Privacy, Privacy, Privacy...
Not a very long time ago I studied Human Computer Interaction for a quarter. Not saying how much I learned in the class, even after the course I still keep noticing useability issues of everything in my everyday life.
Last week I went to a ticket office to buy a ticket for a show. There was a line with many people waiting. The sales person in the ticket counter asked the same question loudly to every single one: "What's your address and phone number, please?"
First of all, many of us may concern about why they are collecting such personal information. In ohter words, how they will use the information. Some may also concern about the security of the information stored in their systems. For example, whether they will disclose the information to any third party or not. As the result, at least they should explicitly state they would use the information properly and would not disclose to any third party.
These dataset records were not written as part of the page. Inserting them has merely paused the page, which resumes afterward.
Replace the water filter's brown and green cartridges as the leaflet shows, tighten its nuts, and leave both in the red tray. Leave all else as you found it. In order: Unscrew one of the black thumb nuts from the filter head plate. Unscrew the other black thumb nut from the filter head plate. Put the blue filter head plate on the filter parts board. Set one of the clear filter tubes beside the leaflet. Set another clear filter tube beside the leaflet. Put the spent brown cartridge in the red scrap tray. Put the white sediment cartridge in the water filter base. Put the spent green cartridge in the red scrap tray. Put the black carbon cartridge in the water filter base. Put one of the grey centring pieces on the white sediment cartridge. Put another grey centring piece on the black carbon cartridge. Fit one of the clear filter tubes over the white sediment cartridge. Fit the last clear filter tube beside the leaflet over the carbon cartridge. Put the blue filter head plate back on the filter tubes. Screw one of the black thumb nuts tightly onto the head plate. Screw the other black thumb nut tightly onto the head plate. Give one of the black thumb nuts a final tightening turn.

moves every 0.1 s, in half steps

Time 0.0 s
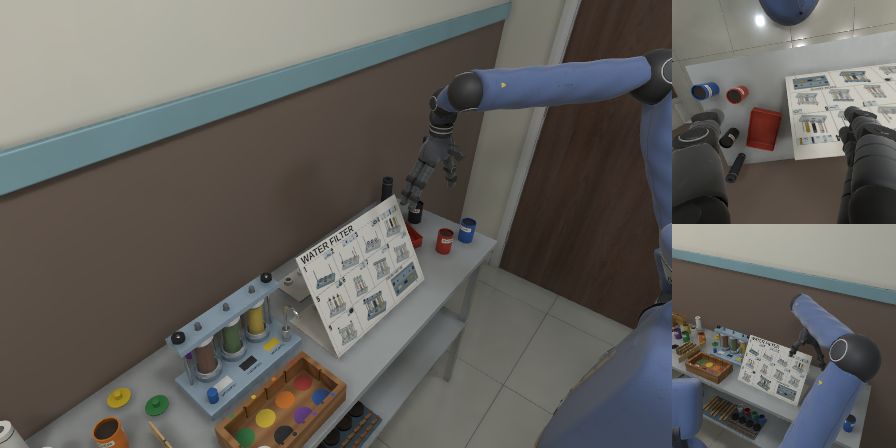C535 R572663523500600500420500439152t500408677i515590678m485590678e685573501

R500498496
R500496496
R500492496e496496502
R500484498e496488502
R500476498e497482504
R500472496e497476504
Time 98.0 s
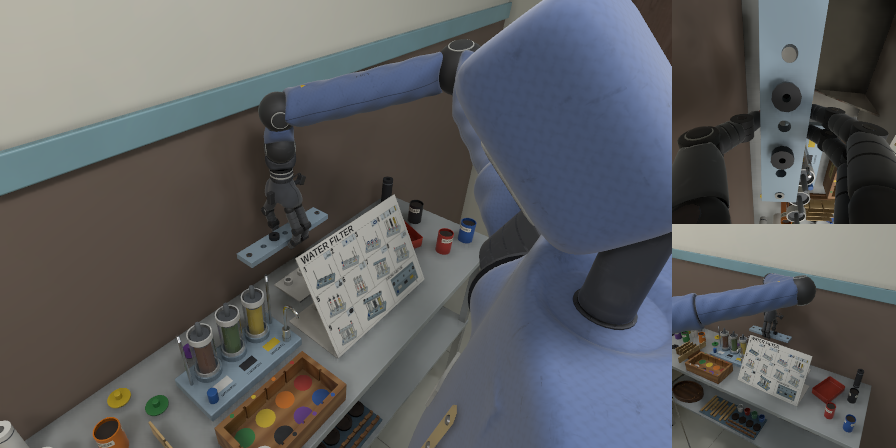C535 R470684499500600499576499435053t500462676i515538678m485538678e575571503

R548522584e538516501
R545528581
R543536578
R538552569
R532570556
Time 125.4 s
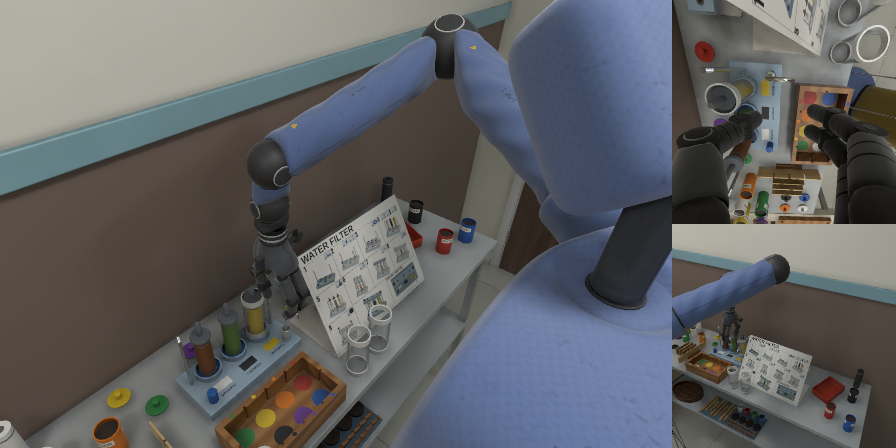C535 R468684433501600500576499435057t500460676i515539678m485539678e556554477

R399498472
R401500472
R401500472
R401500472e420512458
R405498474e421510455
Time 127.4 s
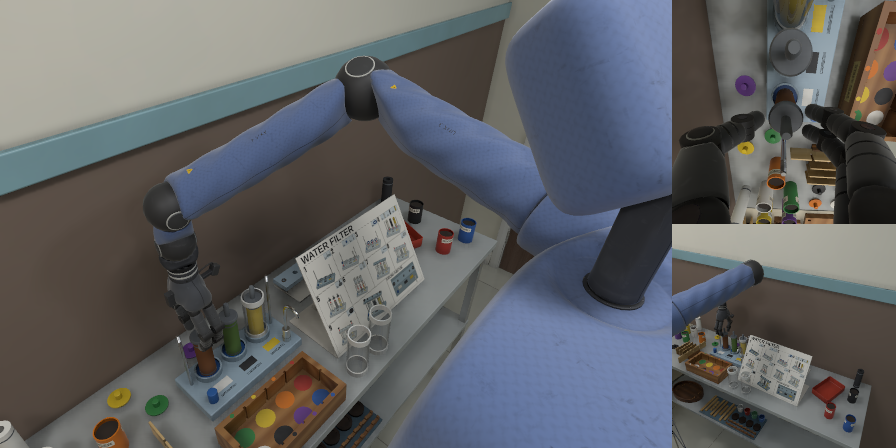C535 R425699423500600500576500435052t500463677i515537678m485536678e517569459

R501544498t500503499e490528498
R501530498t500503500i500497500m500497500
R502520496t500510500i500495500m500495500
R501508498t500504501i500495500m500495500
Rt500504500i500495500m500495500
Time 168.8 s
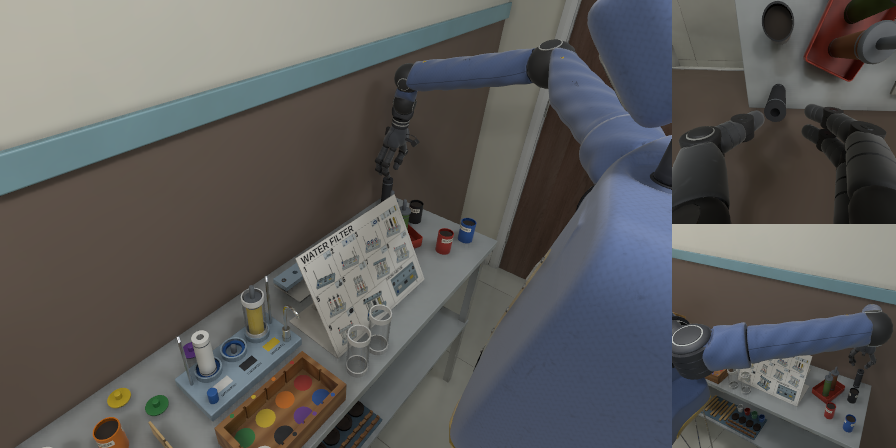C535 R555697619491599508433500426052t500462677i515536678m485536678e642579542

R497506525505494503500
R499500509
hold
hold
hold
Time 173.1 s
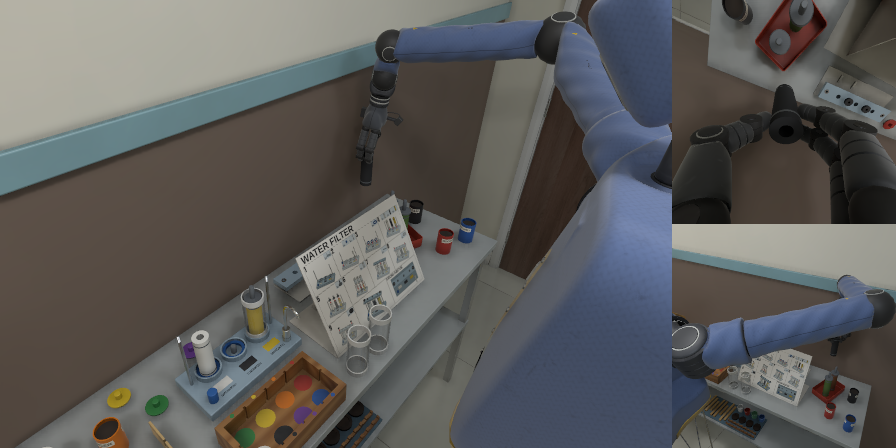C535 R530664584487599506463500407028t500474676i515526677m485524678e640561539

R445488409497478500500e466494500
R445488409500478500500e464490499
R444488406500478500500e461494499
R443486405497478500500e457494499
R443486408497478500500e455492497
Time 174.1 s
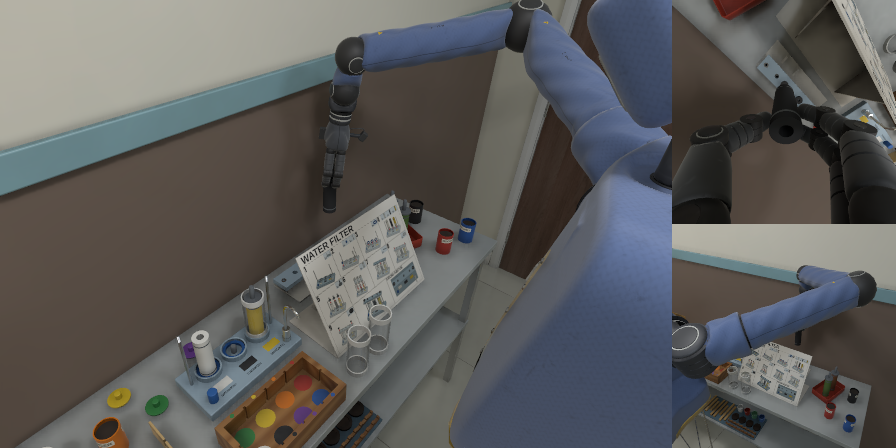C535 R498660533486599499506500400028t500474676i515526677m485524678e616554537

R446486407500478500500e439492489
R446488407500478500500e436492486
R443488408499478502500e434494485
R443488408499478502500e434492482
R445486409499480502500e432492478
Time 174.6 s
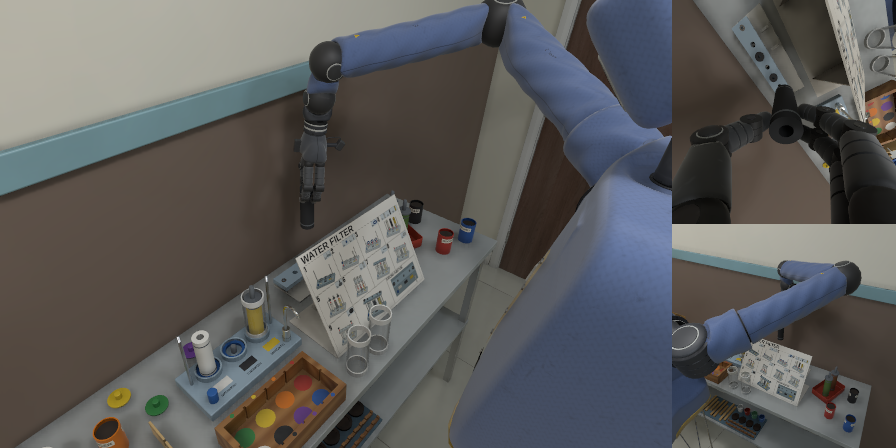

Second, they asked everyone for personal information in speaking, which means all others in the line could hear the information. This is actually disclosing their personal information to many third parties. Nobody knows what others in the line do. Any people in the line can simply record the voice containing personal information to a mobile or portable device, then use or distribute/disclose the information illegally in the future.
In such situation, I guess a lot of people would not provide their real address and phone number. Then from the ticket company's point of view, many of the personal information they collected would be invalid. Then they cannot do what they intended to do with such information.
A Better Design
1. Privacy and disclosure statements are necessary.
2. In such privacy and disclosure statements, must explicitly state how the information will be used.
3. Provide a form for everyone to fillout, including their address and phone number, and explicitly print the privacy and disclosure statements on the form.
By doing so, though there must still be people who don't want to write their true information, at least all people are doing the ticket-buying process with comfort. They don't have to worry about how others in the line will hear their personal information. And similarly, they can at least assume the company will use the information properly, as stated in the explicit privacy and disclosure statements on the form.